If that isn't a cause for diagnosis
@HealingMama then what diagnosis is it? I don't understand why ongoing trauma doesn't count.
It depends what the actual experience and perception was at the time.
If you're taken into the woods by a group of white people as a person of color and brought over to a noose, or beaten, or they imply that they are going to beat/rape you, nobody would argue that counts as criterion A trauma because it does. If you're physically overpowered at all as a person of color by white people, that also counts.
But the kind of harassment, ostracism, nonverbal rejection that is a common component of racism? Unfortunately doesn't fit the technical definition of index trauma according to DSM.
So even with developmental trauma, there is some nuance there. Obviously for most children a perception of abandonment signals fear of death. So that's valid criterion A. I would argue that abuse and neglect count even if on a mild spectrum because again, you're totally dependent on caregivers for survival.
Some diagnosticians would rule out certain types of childhood experience as not criterion A. A lot of bullying isn't criterion A, even stuff as bad as girls ganging up on girls on social media in middle school telling someone she should kill herself. It isn't criterion A unless there's a perception of death or serious injury according to the strict interpretation of the criteria. Verbal harassment without fear of physical acting out doesn't technically count.

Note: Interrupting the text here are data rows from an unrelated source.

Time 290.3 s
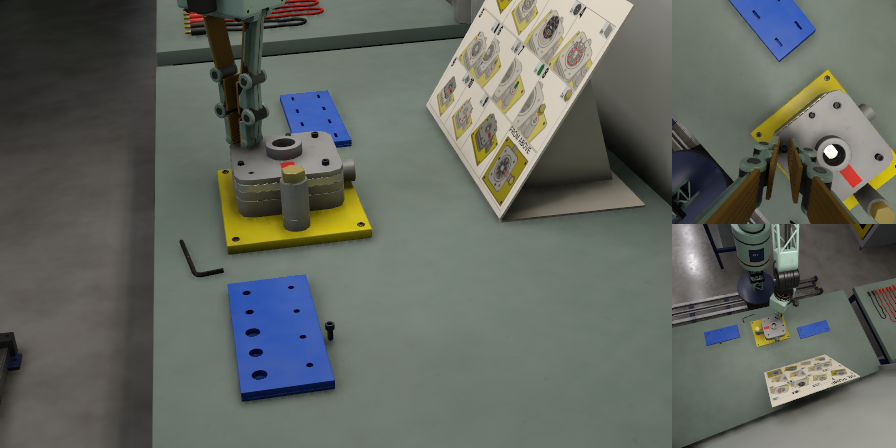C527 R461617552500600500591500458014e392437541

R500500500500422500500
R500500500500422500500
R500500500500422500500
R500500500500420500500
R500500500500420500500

I tend to err on the side of events counting, because it's very hard for someone to hear and understand that the bad thing they experienced that seems to have created all these bad things in the present "doesn't count."
I've also heard clinicians say harassment that drove an adult to consider suicide doesn't count as criterion A. I am not sure that I agree but I understand why they think of it that way.
Here's the technical description of what can be considered criterion A trauma in the DSM 5:
The person was exposed to: death, threatened death, actual or threatened serious injury, or actual or threatened sexual violence, in the following way(s):
- Direct exposure
- Witnessing the trauma
- Learning that a relative or close friend was exposed to a trauma
- Indirect exposure to aversive details of the trauma, usually in the course of professional duties (e.g., first responders, medics)
So there's distressing experiences that feel traumatic, then there is index trauma according to DSM. A difficult divorce, a long complicated breakup, getting laid off, getting harassed unless threatened physically, seeing a parent decline in health and then die, none of that is criterion A, even though it is all very stressful.
I prefer the DSM IV for PTSD criteria myself. I think they made changes in a wrong direction.